- Relator(a)
- Ministro Herman Benjamin
- Órgão julgador
- Segunda Turma
- Data do julgamento
- 11/06/2019
- Data de publicação
- 17/06/2019
STJ – Acórdão, Rel. Ministro Herman Benjamin, Segunda Turma, j. 11/06/2019, p. 17/06/2019
TRIBUTÁRIO E PROCESSUAL CIVIL. SERVIÇO DE SUBSTITUIÇÃO DE PNEUS. AUSÊNCIA PARCIAL DE PREQUESTIONAMENTO. SÚMULA 282/STF. FUNDAMENTO CONSTITUCIONAL. COMPETÊNCIA DO STF. 1. Não se pode conhecer da insurgência contra a ofensa ao art. 144, § 1º do CTN, pois o referido dispositivo legal não foi analisado pela instância de origem.
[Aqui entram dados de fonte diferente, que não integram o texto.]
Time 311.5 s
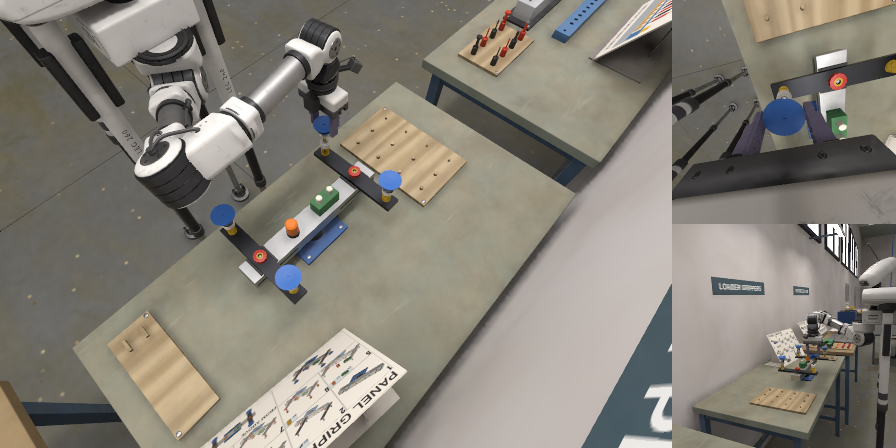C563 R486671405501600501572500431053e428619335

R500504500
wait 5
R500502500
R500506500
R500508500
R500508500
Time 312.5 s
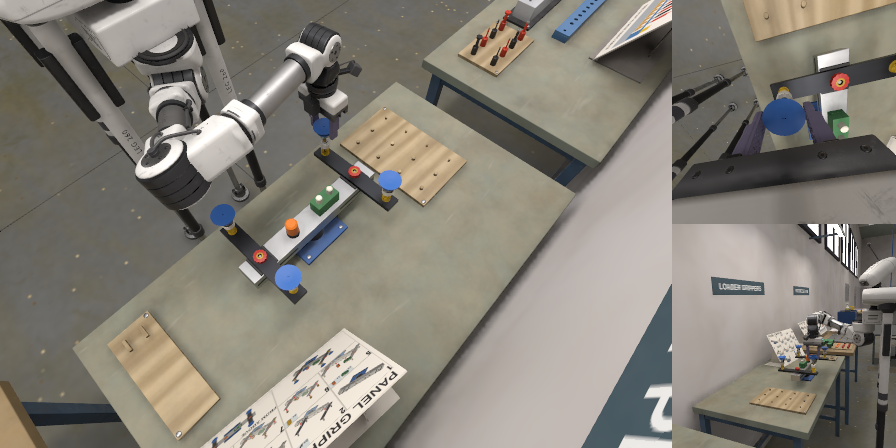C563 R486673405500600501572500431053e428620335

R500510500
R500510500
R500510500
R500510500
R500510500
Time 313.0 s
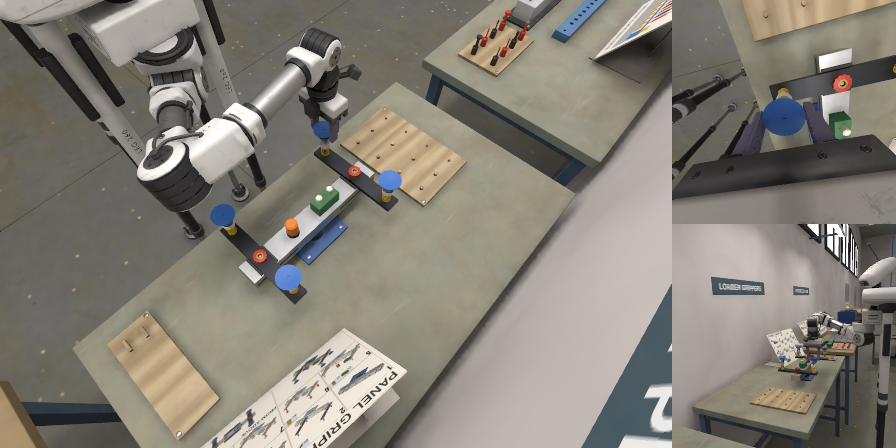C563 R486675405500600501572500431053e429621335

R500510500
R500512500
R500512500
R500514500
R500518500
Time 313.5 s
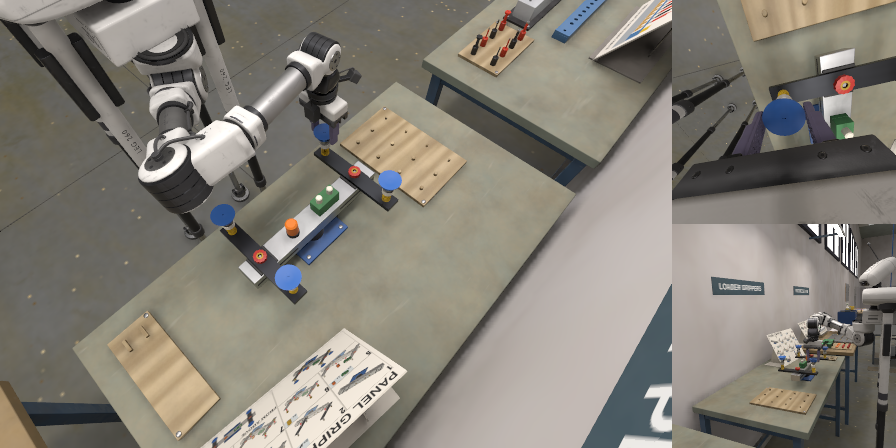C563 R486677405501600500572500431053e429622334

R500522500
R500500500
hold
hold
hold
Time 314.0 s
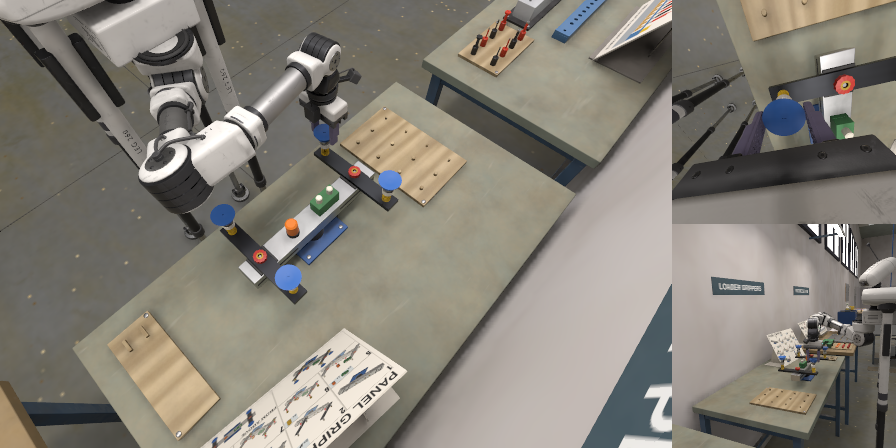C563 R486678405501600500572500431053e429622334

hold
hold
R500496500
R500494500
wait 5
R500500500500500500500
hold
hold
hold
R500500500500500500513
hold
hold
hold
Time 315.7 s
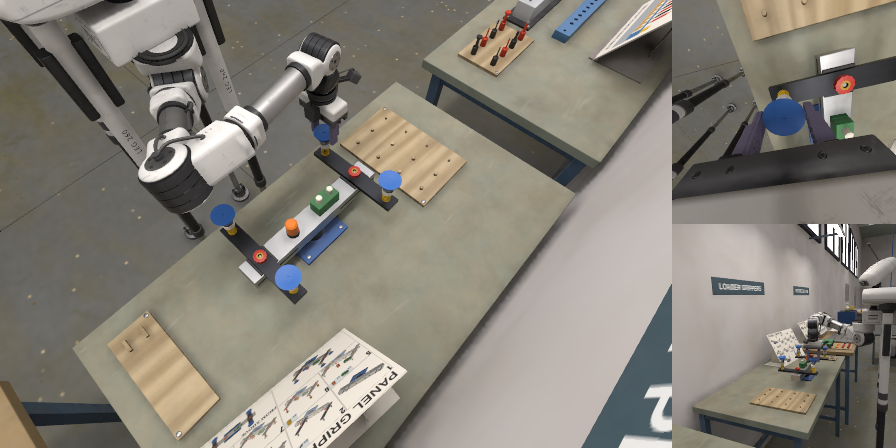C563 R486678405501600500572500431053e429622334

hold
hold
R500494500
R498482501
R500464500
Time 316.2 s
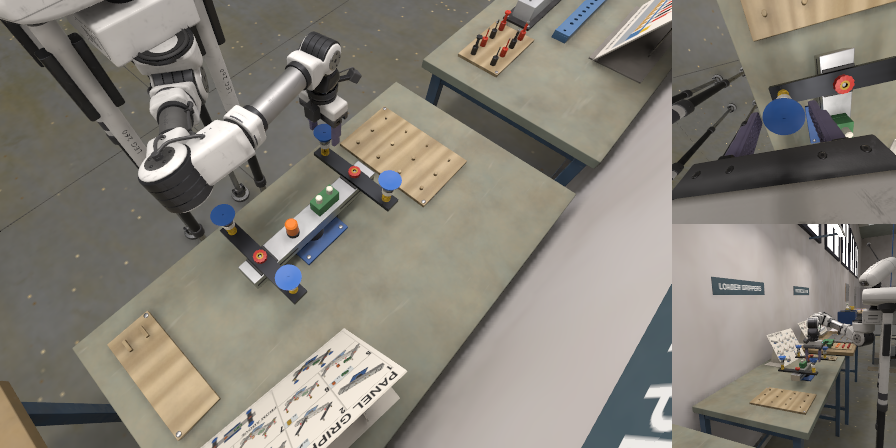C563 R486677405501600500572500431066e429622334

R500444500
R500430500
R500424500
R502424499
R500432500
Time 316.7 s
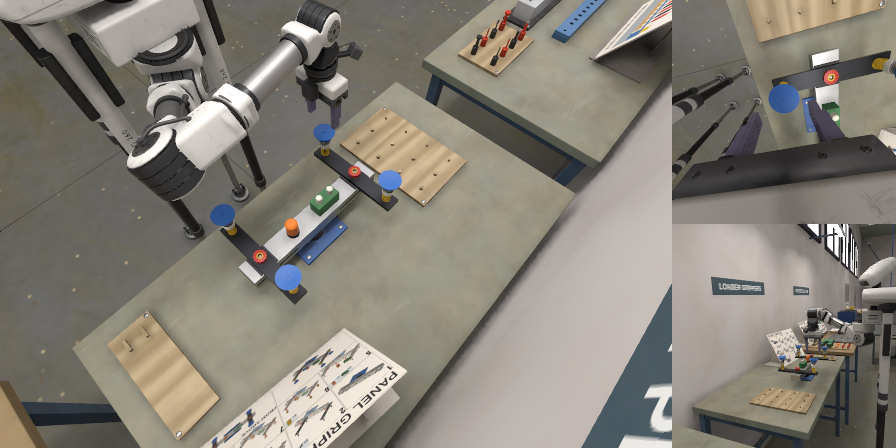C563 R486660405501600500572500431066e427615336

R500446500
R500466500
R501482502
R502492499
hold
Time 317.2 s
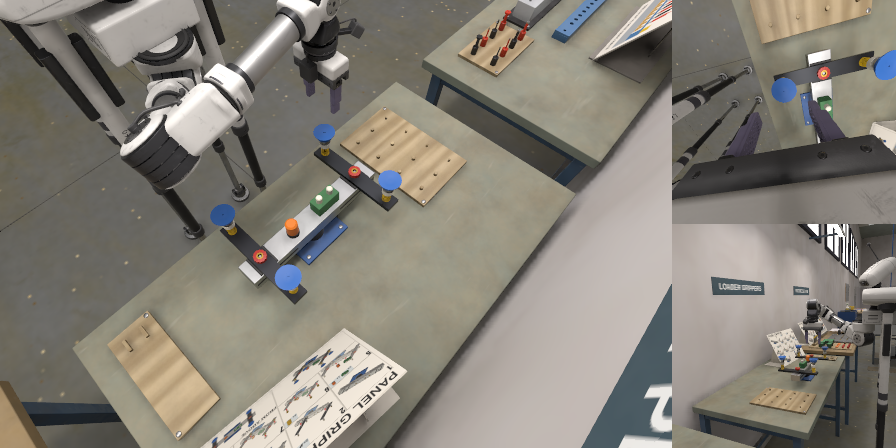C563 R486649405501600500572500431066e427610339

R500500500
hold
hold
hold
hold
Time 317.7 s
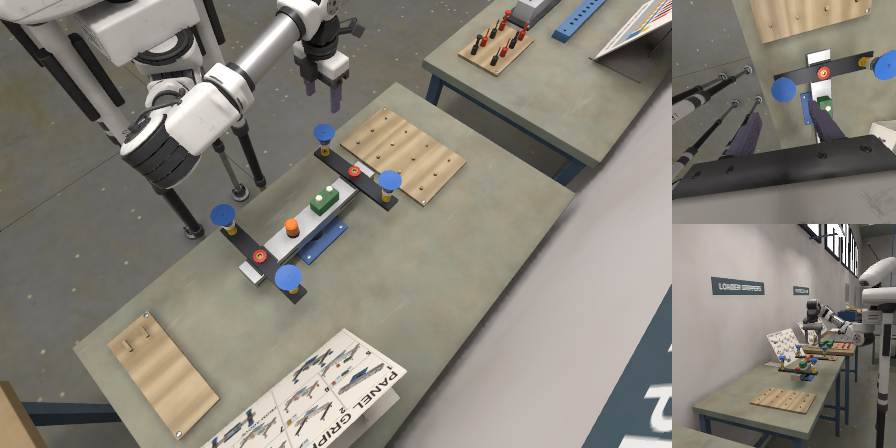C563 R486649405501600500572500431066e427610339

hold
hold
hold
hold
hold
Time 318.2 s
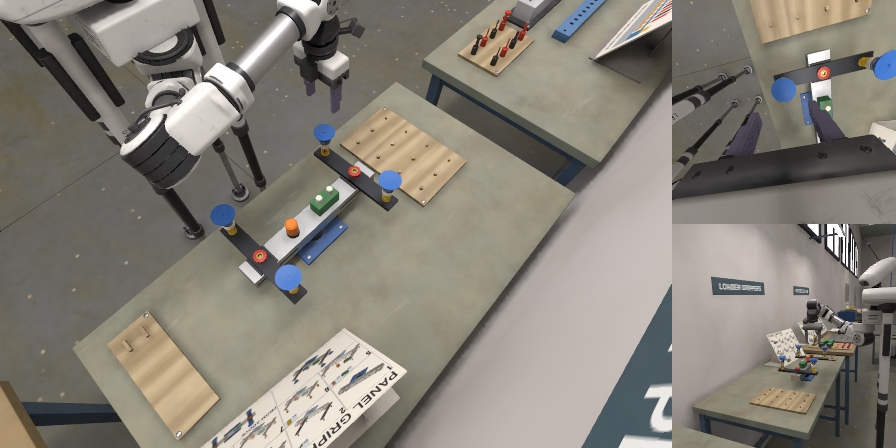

Dessa forma, não se pode alegar que houve presquestionamento nem ao menos implicito da questão. Ausente, portanto, esse indispensável requisito, o que atrai, por analogia, o óbice da Súmula 282/STF: "É inadmissível o recurso extraordinário, quando não ventilada, na decisão recorrida, a questão federal suscitada". 2. O Superior Tribunal de Justiça manifestou-se no sentido da necessidade de verificação da atividade da empresa no caso de operações mistas para a definição do imposto a ser recolhido. "Se a atividade desenvolvida estiver sujeita à lista do ISSQN, o imposto a ser pago é o ISSNQ, inclusive sobre as mercadorias envolvidas, com a exclusão do ICMS sobre elas, a não ser que conste expressamente da lista a exceção" (EDcl no AgRg no AgRg no REsp 1.168.488/SP, Rel. Min. Humberto Martins, Segunda Turma, DJe 21/6/2010). 3. Nesse contexto, na presente hipótese, a execução de serviços de troca/substituição dos pneus vendidos pela recorrente, apesar de não encontrar previsão expressa no item 14.01 da Lista Anexa à LC 116/03, dela deve constar por força de interpretação extensiva, pois o serviço de montagem de pneus é correlato à atividade de manutenção e conservação de veículos. 4. Colhe-se que a apreciação das questões sobre a ilegalidade da complementação em relação à Constituição Federal e o recolhimento a título do ICMS pelo regime de substituição tributária foram solvidos com fulcro no art. 150, § 7º da Constituição Federal, portanto não pode o STJ se imiscuir na apreciação das questões postas pela recorrente, sob pena de invadir da competência do STF. Descabe analisar questão constitucional em Recurso Especial, mesmo que para viabilizar a interposição de Recurso Extraordinário. 5. Recurso Especial parcialmente conhecido e, nessa extensão, provido. (REsp n. 1.811.127/SP, relator Ministro Herman Benjamin, Segunda Turma, julgado em 11/6/2019, DJe de 17/6/2019.)